Um experimento conduzido pela Embrapa Arroz e Feijão, em Santo Antônio de Goiás (GO), ao longo de seis anos, mostrou que o Sistema Agroflorestal (SAF) conseguiu dobrar o carbono estocado no solo em comparação ao cultivo convencional de soja e milho, com acúmulo de 2,24 toneladas por hectare ao ano.
No mesmo período, o feijão cultivado nas entrelinhas das árvores superou 1.000 quilos por hectare. Na área analisada, o carbono orgânico saltou de cerca de 14 para mais de 27 toneladas por hectare, na camada de 0 a 20 centímetros, após a substituição da rotação anual entre milho e soja pelo SAF.
O avanço está ligado à maior produção de biomassa e ao aporte contínuo de matéria orgânica, favorecidos pelas espécies arbóreas e pelo uso de adubos verdes. O experimento foi realizado na Fazenda Capivara, em uma área de 1 hectare.
O sistema combinou árvores nativas do Cerrado, como aroeira, cagaita e baru, com adubação verde nas entrelinhas. A crotalária era semeada no início da safra das águas e, após manejo mecânico, dava lugar ao feijão em plantio direto. Na entressafra, um novo ciclo de adubação verde era implantado. Esse modelo se repetiu ao longo de seis anos, até o crescimento das árvores limitar o cultivo agrícola entre as linhas.
Desde o início, o arranjo seguiu princípios agroecológicos, com controle manual de plantas espontâneas e uso de adubos orgânicos, fertilizantes organominerais e biofertilizantes para reposição de nutrientes.
O pesquisador Agostinho Didonet, idealizador do sistema, destaca a viabilidade produtiva do modelo: “A produção de feijão comum em um SAF é perfeitamente viável e contribui para a segurança alimentar. Mesmo sem impacto direto da crotalária na produtividade, rendimentos em torno de 1 tonelada por hectare são considerados bons para sistemas agroecológicos no Cerrado, dependentes da chuva”.
Produção aliada à sustentabilidade
Didonet ressalta que os adubos verdes têm papel central na construção da fertilidade do solo ao longo do tempo, especialmente nas entrelinhas. “A taxa de acúmulo de carbono orgânico, entre 0 e 20 centímetros de profundidade, foi de aproximadamente 2,24 toneladas por hectare ao ano, ao longo de seis anos”, afirma.

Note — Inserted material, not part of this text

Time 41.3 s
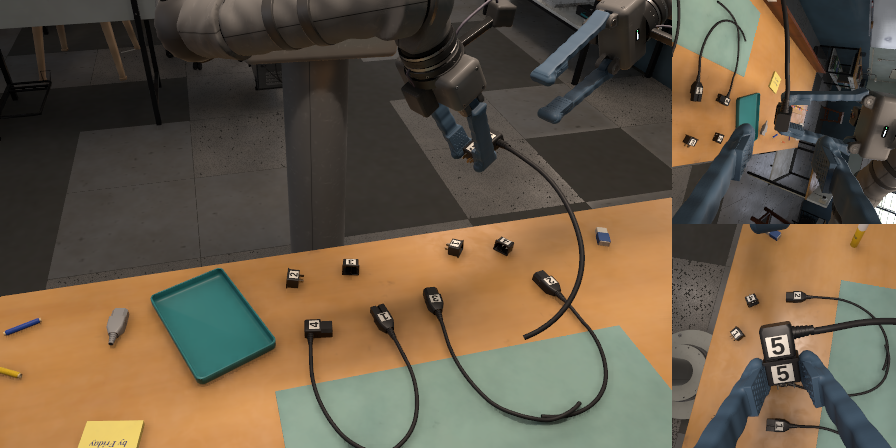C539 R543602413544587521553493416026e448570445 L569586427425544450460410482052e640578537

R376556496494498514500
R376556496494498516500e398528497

Nas linhas de plantio das árvores, o acúmulo foi ainda maior, chegando a 2,43 toneladas por hectare ao ano, impulsionado pelos resíduos vegetais, como folhas e galhos, que formam a chamada serapilheira. Ao se decompor, esse material favorece a ciclagem de nutrientes e o enriquecimento do solo.
Inspiração para novos modelos
Segundo o pesquisador, o trabalho já inspira iniciativas semelhantes. “Em parceria com a Emater Goiás e a Universidade Federal de Goiás, o modelo foi replicado e segue estruturado em propriedades rurais de vários municípios goianos”, afirma.

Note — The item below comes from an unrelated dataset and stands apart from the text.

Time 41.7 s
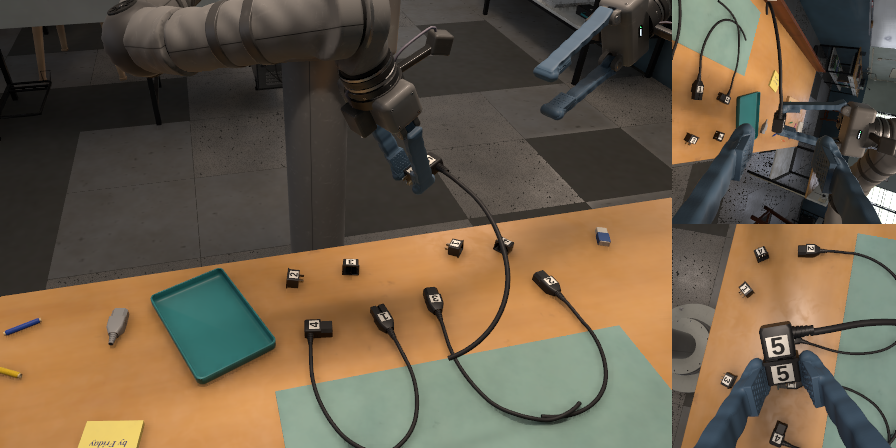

A pesquisadora Márcia Carvalho destaca que o SAF também tem papel estratégico diante das mudanças climáticas, ao melhorar a biodiversidade e o microclima, especialmente em cenários de aumento de temperatura e seca no Cerrado.
“Além de garantir retorno econômico no curto e no longo prazo, o sistema captura carbono da atmosfera e o incorpora ao solo”, ressalta.
Ela acrescenta que o SAF pode desempenhar múltiplas funções, como recuperação de nascentes, recomposição de matas ciliares, produção de energia, madeira e abrigo para a fauna.
“Também contribui para melhorar a paisagem, regular o microclima e preservar a biodiversidade do Cerrado, reforçando a segurança alimentar”, conclui.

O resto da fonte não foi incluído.